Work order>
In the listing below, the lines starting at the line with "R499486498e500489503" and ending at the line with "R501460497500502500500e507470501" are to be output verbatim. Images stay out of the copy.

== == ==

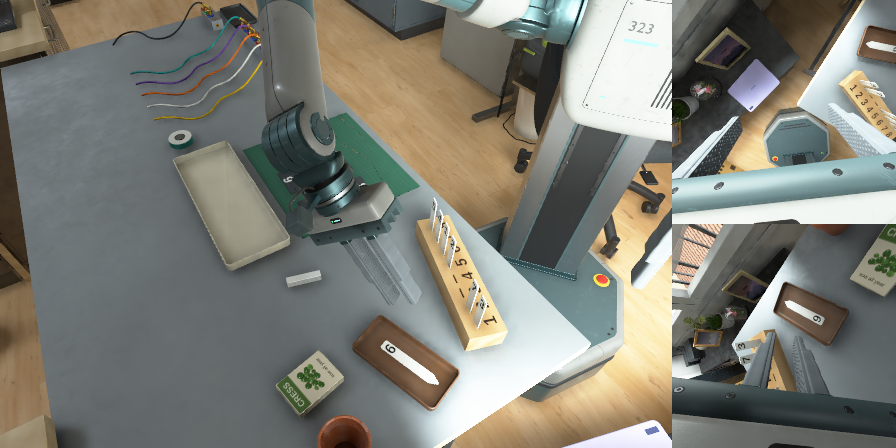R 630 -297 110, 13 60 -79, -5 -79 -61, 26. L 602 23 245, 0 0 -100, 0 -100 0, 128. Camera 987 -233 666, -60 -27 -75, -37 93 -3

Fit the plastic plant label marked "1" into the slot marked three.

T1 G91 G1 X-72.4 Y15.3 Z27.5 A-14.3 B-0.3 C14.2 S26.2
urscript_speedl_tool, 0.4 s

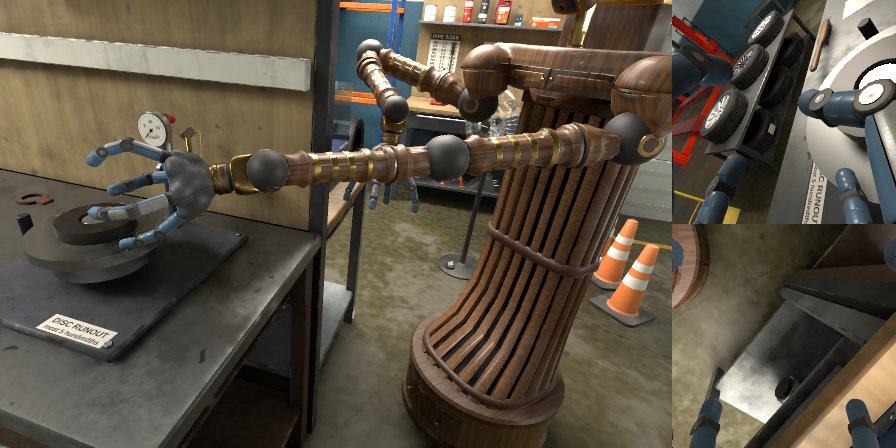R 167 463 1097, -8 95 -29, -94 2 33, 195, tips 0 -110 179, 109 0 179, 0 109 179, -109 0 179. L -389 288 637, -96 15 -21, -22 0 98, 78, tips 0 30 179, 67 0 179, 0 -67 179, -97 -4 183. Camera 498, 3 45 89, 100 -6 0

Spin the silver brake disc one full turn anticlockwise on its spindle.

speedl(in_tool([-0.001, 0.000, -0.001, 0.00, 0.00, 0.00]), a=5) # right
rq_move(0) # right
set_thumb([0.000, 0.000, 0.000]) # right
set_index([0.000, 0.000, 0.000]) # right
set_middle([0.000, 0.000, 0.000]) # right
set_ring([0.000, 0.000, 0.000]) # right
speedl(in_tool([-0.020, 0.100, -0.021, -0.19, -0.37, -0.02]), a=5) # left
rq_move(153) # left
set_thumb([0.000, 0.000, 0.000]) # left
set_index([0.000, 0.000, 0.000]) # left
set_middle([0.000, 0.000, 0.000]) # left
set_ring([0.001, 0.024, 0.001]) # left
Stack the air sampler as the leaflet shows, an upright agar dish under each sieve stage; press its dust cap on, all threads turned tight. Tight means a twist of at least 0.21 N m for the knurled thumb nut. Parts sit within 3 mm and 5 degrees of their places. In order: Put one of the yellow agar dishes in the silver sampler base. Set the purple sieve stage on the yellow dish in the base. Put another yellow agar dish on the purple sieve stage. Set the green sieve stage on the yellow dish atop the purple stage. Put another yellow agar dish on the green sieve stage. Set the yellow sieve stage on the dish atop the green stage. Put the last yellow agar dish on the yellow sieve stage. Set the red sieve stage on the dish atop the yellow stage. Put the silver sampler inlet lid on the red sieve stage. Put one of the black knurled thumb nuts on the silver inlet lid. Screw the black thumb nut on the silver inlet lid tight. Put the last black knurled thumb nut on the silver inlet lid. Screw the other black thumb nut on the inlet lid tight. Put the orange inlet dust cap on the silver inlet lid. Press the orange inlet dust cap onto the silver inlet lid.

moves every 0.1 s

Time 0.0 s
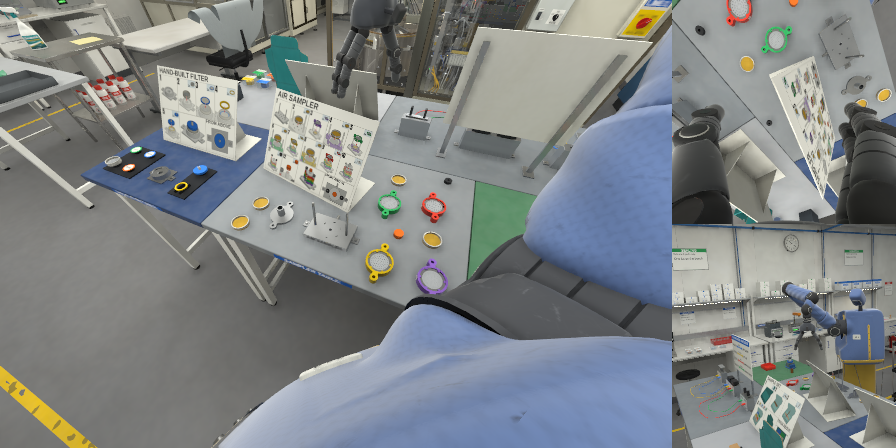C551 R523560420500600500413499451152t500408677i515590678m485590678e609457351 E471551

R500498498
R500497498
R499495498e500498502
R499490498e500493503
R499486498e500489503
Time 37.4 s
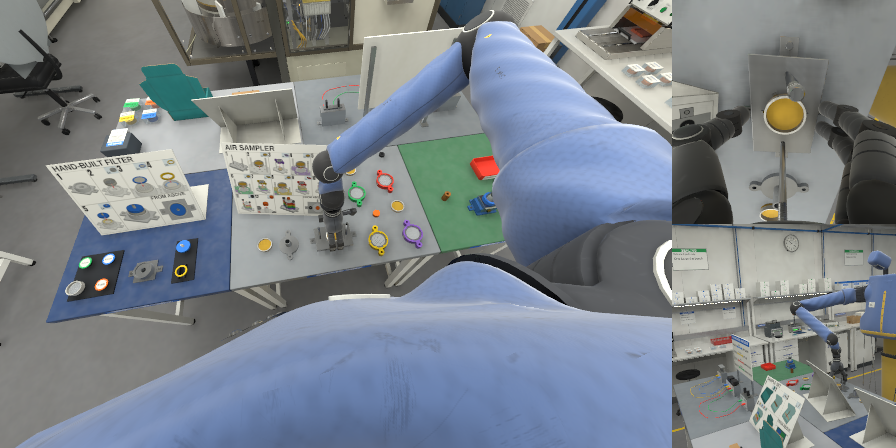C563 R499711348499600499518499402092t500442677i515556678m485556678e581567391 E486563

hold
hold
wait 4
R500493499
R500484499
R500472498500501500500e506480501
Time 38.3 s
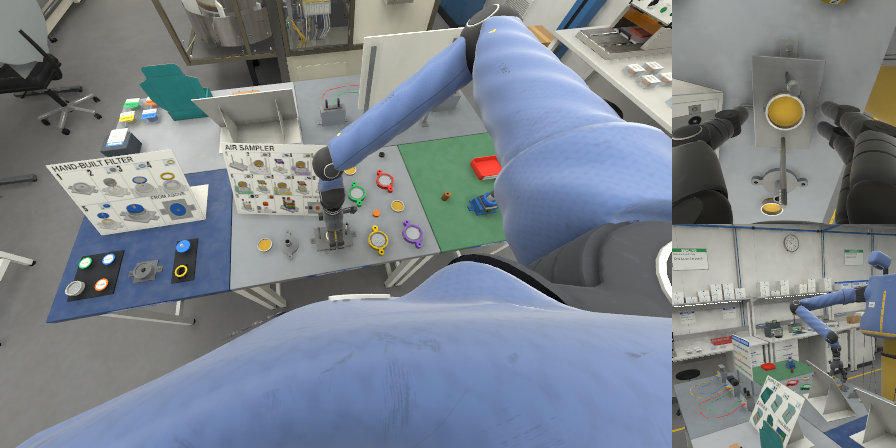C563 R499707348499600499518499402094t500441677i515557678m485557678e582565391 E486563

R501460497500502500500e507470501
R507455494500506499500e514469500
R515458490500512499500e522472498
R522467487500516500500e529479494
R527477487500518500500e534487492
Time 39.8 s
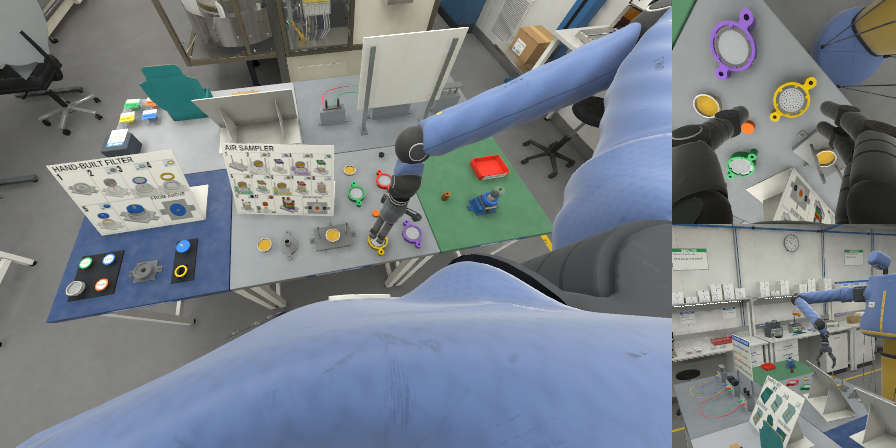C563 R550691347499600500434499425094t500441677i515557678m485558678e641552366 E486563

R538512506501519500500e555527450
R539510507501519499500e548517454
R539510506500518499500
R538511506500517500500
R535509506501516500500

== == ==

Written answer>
R499486498e500489503
Time 37.4 s
C563 R499711348499600499518499402092t500442677i515556678m485556678e581567391 E486563

hold
hold
wait 4
R500493499
R500484499
R500472498500501500500e506480501
Time 38.3 s
C563 R499707348499600499518499402094t500441677i515557678m485557678e582565391 E486563

R501460497500502500500e507470501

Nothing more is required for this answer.